Planning is the first step of the agent pipeline and controls whether retrieval and reasoning run:

  • The PlannerAgent calls is_safe_query(question) and, if safe, produces a Plan with:

    • needs_retrieval — Whether to run vector search (for this capstone, document Q&A always sets this to True when the query is safe).
    • planned_query — Normalized question string used by the Retriever.
    • reasoning_summary — Short description of the plan (e.g. “Document Q&A: will retrieve relevant chunks and generate grounded answer.”).
    • error — Set if the query fails the safety check; the orchestrator returns early without retrieval or reasoning.
  • The orchestrator uses the plan to decide flow: if plan.error is set or needs_retrieval is false, it returns an immediate response with an execution summary and does not call Retriever or Reasoner.

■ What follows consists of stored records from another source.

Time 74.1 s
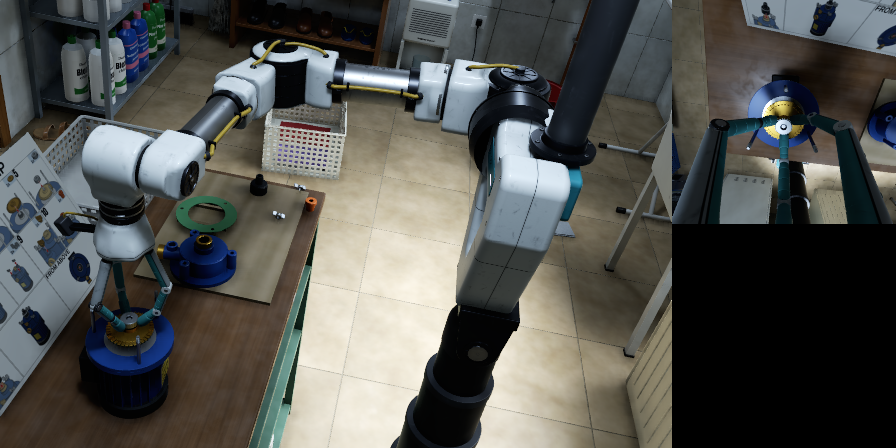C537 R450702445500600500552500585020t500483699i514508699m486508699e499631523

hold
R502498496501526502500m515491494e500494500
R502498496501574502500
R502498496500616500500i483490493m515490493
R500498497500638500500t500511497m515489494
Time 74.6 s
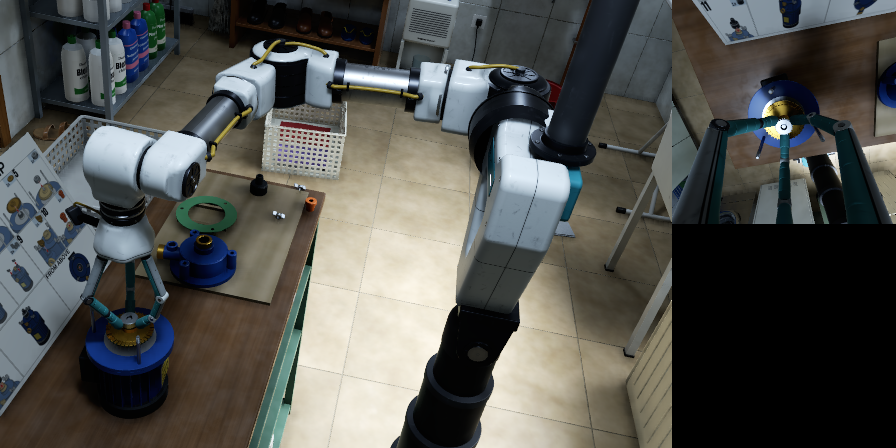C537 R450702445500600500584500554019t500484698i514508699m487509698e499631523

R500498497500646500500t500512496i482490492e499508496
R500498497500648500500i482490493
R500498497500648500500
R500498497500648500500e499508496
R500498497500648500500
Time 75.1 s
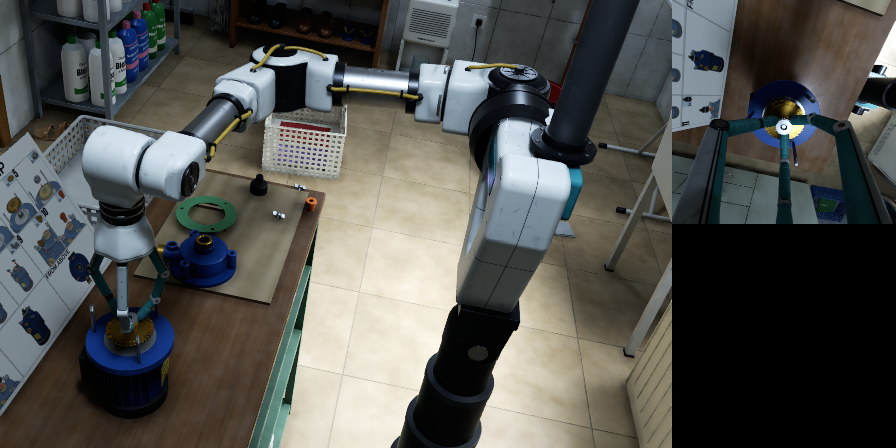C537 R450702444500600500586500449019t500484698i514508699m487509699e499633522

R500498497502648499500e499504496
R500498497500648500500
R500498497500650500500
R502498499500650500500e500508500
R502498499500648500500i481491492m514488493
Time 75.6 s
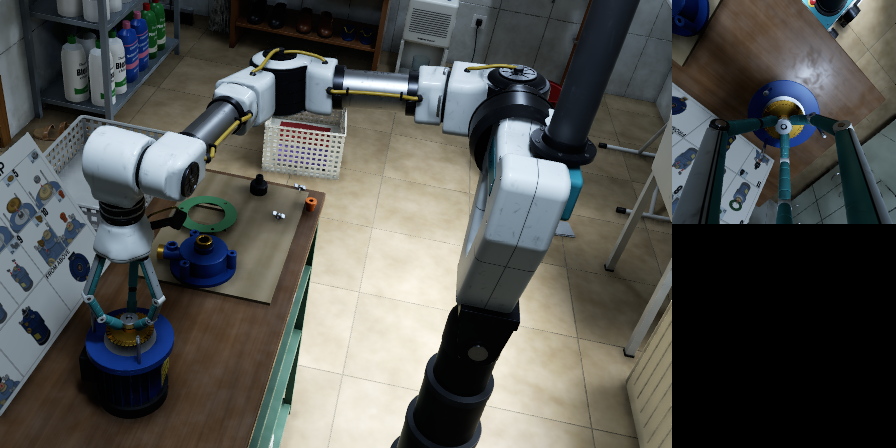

Otherwise it runs Retriever → Reasoner → Validator and includes the planned query and step counts in the execution summary.

Storage Layers

Layer Technology Purpose
Uploaded files Local dir Temporary store before parsing; can be deleted after ingest
Vector index ChromaDB Embeddings + metadata; top-k similarity search
Metadata SQLite Document list, status, chunk count, errors

Safety and Guardrails

  • File validation: type and size limits.
  • Prompt injection: sanitization of retrieved text before inclusion in prompts.
  • Safe query check: reject empty or suspicious user queries.
  • Grounded answers: instructions to answer only from context; “I could not find enough evidence” when insufficient.
  • Validator agent: checks that the answer references sources.

Limitations and Future Enhancements

  • Limitations: Single-user; no auth; ChromaDB only (no Pinecone/Weaviate yet); no streaming; no conversation history.
  • Future: Auth stub, document deletion/re-index, hybrid retrieval, re-ranking, feedback, streaming, cloud deployment.